Most of us get educated with one bad idea or another. It is therefore important to make sure what we consider as important actually serves our enjoyment and well being. 

 
If there is one advice I could offer someone who wants to get rid of morality from duty it would be – focus on your pleasure, use the fullest capacity of your reasoning mind to maximize your enjoyment through the whole of your life. Learn to notice what you enjoy and what you drag yourself through in order to be “good”. 

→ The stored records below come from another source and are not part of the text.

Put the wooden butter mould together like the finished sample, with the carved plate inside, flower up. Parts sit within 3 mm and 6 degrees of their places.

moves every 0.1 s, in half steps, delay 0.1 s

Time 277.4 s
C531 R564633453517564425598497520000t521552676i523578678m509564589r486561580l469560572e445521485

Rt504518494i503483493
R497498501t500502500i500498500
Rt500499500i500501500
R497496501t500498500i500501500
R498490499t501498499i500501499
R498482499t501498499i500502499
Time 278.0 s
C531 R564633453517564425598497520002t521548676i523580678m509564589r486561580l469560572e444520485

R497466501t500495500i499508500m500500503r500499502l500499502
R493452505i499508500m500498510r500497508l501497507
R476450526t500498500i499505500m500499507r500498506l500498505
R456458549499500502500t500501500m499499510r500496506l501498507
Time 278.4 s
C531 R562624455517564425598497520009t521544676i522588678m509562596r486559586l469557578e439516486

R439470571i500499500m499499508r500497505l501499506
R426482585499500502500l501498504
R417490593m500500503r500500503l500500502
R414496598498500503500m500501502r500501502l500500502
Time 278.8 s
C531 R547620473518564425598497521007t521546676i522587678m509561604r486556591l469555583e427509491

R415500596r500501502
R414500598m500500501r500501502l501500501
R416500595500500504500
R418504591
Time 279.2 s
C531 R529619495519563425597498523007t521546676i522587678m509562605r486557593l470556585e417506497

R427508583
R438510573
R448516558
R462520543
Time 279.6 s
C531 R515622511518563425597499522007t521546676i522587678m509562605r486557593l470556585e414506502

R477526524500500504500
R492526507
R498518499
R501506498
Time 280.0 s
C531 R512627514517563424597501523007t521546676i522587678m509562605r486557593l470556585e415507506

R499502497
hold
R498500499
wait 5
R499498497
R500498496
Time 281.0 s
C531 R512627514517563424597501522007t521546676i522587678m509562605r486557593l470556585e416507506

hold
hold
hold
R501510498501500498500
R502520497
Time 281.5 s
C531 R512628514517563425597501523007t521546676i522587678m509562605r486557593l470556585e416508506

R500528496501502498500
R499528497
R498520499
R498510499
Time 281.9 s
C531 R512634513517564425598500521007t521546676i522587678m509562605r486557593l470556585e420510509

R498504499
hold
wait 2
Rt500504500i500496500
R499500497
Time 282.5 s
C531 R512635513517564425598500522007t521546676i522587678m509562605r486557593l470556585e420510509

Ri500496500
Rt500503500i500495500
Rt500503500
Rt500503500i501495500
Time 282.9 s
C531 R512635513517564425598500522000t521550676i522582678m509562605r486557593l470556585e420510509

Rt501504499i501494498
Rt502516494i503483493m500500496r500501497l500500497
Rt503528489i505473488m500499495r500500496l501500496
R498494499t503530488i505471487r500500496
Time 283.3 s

One cannot chose a career or personality that are good for him and yet make him self-alienated and bored.

  

Often, an individual who lives life through duty to others and morality only reaches a state of hopelessness–journeying through life with no sense of personal achievement or value to themselves or others–which leaves them to question why they are at all (ex: the character George Bailey in “It’s a Wonderful Life,” who spent his entire life delaying his pleasure for the good of others until he wanted to kill himself).

 

Likewise a truly selfish person who acts only for the pleasure of herself through achieving instant gratification and material possessions may also reach that same state of failure–though frequently delayed to a time when she become old or ill (ex: The character Kane in the film “Citizen Kane” who came to realize that he had a great many things but no real value to anyone).

 

The purpose of morality compatible with human life is to provide us the principles to guide our lives: to teach us the kind of person we need to be in order to enjoy and sustain our lives.

 

Don’t give up any portion of your life for any purpose less than that. 

 

*Note to MJ: the truly selfish path is giving up on life altogether. You do matter to so many though you may not hear their voices anymore.